The world will expect you to accomplish something
before you feel good about yourself.
- Rule 3:You will not make 40 thousand dollars a year
right out of high school. You won't be a vice president
with a car phone until you earn both.
- Rule 4:If you think your teacher is tough, wait
till you get a boss. He doesn't have tenure or
belong to a union with a death grip on your
parents property.
- Rule 5:Flipping burgers is not beneath your
dignity. Your grandparents had a different
word for burger-flipping; they called it
opportunity.
- Rule 6:If you screw up, it's not your parents'
fault so don't whine about your mistakes.
Learn from them.
- Rule 7:Before you were born your parents weren't as
boring as they are now.
They got that way paying your bills, cleaning your
room, and listening to you tell them how idealistic
you are. So before you save the rain forest
from the bloodsucking parasites of your parents'
generation, try delousing the closet in your own room.
- Rule 8:Your school may have done away with winners
and losers but life has not. In some schools they have
abolished failing grades, they'll give you as
many times as you want to get the right answer.
This, of course, bears not the slightest resemblance
to anything in real life.
- Rule 9:Life is not divided into semesters. You
don't get summers off,
and
very few employers are interested in helping you
find yourself. Do that
on
your own time.
- Rule 10:Television is not real life. In real life
people actually have
to
leave the coffee shop and go to jobs.
- Rule 11:Be nice to nerds. Chances are you'll end
up working for one.
- Rule 12:Living fast and dying young is
romantic-only until you see one
of
your peers at room temperature.
UPDATE: Certified Geek says I just read The Rules of Life, and I recognize the list. It was printed in Ann Landers about a year ago. (I'm surprised I remember that.)
And it would appear that he/she is correct. These rules were written by Ann Landers and first appeared in the Detroit's West Side church bulletin as "10 rules children don't learn at school", date unknown.
UPDATE: #2 Thanks to brokenpath the true author of this list has been revealed. Charles Sykes wrote this list as a warning to highschool and college graduates. These were important lessons that he felt were left out of school curriculms and consequently set kids up for failure when they were left with no concept of reality.

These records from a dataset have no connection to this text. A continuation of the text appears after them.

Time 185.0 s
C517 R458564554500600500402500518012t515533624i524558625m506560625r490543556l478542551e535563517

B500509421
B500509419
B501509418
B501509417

Let the complicated tale of this nodes proper citation serve as a warning. This is why proper citation is so important. Neither Ann Landers or the church pamphlet she plagiarised, who in turn plagiarised Sykes, felt it was important to record the original author. Consequently, it has taken me nearly two years to discover who the real author was and in the end it was someone elses research that provided the final answer.
Sykes, Charles J. "Dumbing Down Our Kids : Why American Children Feel Good About Themselves but Can't Read, Write, or Add" New York :St. Martin's Press,1995.